A more detailed class-wise analysis further reveals both strengths and limitations of the proposed framework. For the “No finding” category, which corresponds to normal patients without respiratory disease, the framework achieves high recall—an especially desirable property in clinical screening scenarios. The framework also demonstrates relatively stable performance across different MLLMs for common conditions such as bronchitis and bronchiolitis. However, for disease categories with similar radiographic manifestations, such as pneumonia and broncho-pneumonia, the recall remains comparatively lower. This limitation can be attributed to both class imbalance in the dataset and the intrinsic visual similarity between these conditions. Addressing class imbalance and improving discrimination between similar diseases will be an important direction for future optimization.

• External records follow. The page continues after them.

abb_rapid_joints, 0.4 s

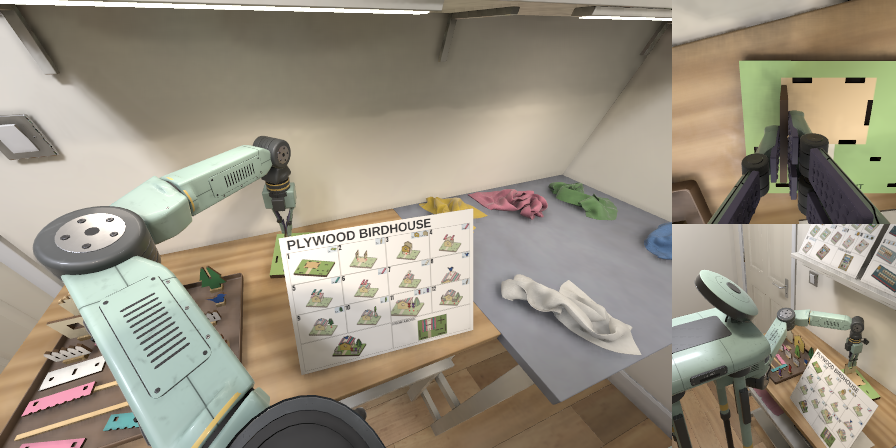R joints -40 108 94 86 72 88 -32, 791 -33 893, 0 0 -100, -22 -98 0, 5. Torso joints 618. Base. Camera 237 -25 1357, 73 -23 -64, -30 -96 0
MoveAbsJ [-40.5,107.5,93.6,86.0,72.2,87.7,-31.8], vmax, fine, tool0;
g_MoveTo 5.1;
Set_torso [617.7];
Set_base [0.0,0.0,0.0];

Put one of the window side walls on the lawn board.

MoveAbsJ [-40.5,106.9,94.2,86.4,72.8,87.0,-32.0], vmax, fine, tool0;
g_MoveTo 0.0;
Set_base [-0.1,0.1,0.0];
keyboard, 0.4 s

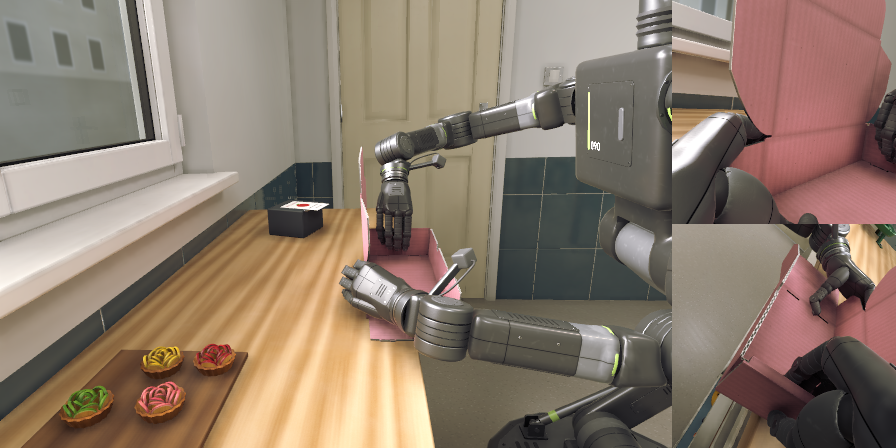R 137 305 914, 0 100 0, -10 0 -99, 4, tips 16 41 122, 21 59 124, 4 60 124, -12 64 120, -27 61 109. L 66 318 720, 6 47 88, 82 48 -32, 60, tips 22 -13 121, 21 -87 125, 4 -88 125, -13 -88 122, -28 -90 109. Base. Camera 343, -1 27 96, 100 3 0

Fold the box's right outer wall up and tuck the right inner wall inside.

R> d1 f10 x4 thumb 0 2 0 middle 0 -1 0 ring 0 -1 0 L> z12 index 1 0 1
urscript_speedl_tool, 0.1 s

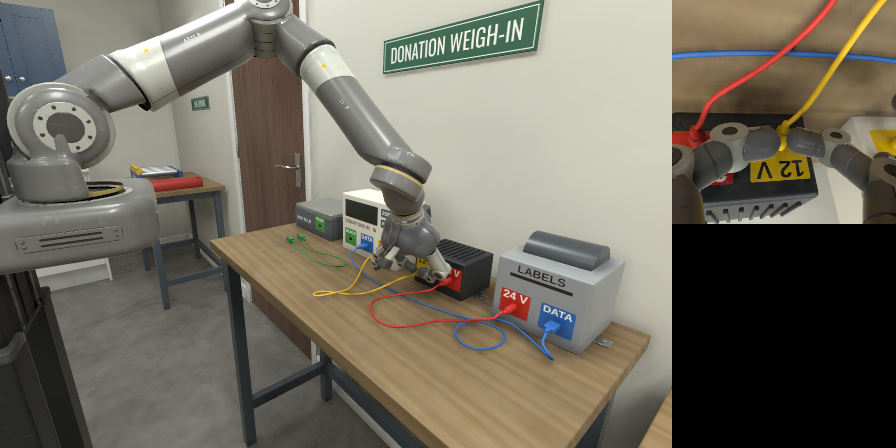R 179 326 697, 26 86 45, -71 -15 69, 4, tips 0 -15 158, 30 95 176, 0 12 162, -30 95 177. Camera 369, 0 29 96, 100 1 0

5.2. Clinical Application Significance

From a clinical perspective, the proposed framework is not intended to replace radiologists or pediatricians, but rather to function as a trustworthy decision-support system that complements clinical expertise, particularly in resource-limited environments. Increasing evidence suggests that successful deployment of AI in radiology depends not only on predictive accuracy but also on interpretability, transparency, and workflow compatibility [39]. In existing radiological AI studies, interpretability is often presented through post hoc visualization techniques such as Grad-CAM, which provide pixel-level saliency maps to highlight image regions associated with predictions [40,41]. While such spatial explanations enhance transparency, they primarily offer image-level attribution but do not explicitly model the structured diagnostic reasoning process underlying clinical decision-making.
Additionally, explanations that align more closely with clinical reasoning patterns tend to improve user confidence compared with superficial visual overlays alone [42]. In this context, our evidence-guided paradigm explicitly separates radiological finding recognition from disease inference and reasoning stage, enabling clinicians to verify intermediate findings and understand how final diagnostic hypotheses are formed.
Regarding practical deployment, the end-to-end inference latency remains within a clinically acceptable range. The complete two-stage pipeline requires approximately 6–9 s per case depending on the selected MLLM. Although suitable for decision-support scenarios, further optimization would be required for time-critical emergency applications.
When deploying large language model-based systems in clinical environments, ethical and regulatory alignment are essential. The system must ensure patient data privacy in compliance with HIPAA (The Health Insurance Portability and Accountability Act) and regional pediatric data protection guidelines, particularly when interacting with external data retrieval components.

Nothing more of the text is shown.